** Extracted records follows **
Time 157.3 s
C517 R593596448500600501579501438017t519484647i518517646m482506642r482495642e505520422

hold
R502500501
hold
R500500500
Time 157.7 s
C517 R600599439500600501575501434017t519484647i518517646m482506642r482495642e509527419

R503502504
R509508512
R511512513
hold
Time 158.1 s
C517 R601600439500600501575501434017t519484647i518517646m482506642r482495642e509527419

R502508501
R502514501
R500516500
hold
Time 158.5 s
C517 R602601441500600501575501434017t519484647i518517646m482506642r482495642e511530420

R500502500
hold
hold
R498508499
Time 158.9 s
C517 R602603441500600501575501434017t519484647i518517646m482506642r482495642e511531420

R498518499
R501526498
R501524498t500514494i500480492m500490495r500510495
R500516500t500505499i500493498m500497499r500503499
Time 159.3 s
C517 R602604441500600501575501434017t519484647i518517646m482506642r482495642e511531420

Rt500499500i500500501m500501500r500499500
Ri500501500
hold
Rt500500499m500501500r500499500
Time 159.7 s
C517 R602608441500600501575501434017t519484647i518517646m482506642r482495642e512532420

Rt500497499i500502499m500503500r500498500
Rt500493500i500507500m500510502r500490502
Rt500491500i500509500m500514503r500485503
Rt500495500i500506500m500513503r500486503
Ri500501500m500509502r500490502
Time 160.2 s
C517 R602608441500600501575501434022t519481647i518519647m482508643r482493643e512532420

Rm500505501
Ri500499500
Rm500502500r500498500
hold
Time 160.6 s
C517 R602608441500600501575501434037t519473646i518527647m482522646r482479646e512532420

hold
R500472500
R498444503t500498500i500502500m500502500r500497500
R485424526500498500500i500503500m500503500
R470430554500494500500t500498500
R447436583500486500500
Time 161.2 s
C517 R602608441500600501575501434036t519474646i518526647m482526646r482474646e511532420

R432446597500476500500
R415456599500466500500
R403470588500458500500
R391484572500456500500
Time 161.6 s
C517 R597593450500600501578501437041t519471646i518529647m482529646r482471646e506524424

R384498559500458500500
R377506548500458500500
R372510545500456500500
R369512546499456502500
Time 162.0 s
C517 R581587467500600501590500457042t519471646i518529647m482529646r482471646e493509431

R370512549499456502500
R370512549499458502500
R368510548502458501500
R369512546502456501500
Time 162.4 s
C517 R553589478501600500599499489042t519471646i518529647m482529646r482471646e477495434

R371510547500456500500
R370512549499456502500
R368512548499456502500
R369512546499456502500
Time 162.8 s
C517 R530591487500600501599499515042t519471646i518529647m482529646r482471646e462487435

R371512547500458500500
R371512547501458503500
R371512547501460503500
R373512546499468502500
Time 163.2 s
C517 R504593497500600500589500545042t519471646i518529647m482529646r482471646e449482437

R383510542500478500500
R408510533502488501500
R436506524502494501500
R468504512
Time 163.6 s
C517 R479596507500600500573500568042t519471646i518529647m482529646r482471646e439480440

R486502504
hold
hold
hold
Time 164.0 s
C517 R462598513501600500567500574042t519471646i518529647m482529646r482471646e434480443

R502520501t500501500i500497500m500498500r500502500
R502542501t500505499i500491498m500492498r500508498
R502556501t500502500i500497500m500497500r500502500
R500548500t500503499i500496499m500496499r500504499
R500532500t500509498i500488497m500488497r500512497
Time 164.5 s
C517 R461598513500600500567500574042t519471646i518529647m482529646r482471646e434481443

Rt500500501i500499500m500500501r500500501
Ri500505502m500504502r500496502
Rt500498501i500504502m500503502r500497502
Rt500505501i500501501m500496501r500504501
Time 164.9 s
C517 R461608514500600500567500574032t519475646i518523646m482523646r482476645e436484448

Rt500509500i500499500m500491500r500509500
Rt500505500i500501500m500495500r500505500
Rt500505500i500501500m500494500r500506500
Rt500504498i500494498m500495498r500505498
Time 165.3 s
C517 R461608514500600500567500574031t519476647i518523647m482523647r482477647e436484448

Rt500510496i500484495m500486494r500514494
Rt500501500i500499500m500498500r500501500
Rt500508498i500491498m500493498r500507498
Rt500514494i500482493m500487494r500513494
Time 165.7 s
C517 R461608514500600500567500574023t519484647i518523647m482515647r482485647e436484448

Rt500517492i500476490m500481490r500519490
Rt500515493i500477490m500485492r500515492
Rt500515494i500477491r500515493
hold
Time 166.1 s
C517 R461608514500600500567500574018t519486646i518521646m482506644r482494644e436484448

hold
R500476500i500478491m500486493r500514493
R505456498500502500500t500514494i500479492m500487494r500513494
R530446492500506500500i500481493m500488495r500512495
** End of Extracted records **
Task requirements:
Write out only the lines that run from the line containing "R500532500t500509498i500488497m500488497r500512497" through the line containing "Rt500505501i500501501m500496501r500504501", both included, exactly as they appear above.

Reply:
R500532500t500509498i500488497m500488497r500512497
Time 164.5 s
C517 R461598513500600500567500574042t519471646i518529647m482529646r482471646e434481443

Rt500500501i500499500m500500501r500500501
Ri500505502m500504502r500496502
Rt500498501i500504502m500503502r500497502
Rt500505501i500501501m500496501r500504501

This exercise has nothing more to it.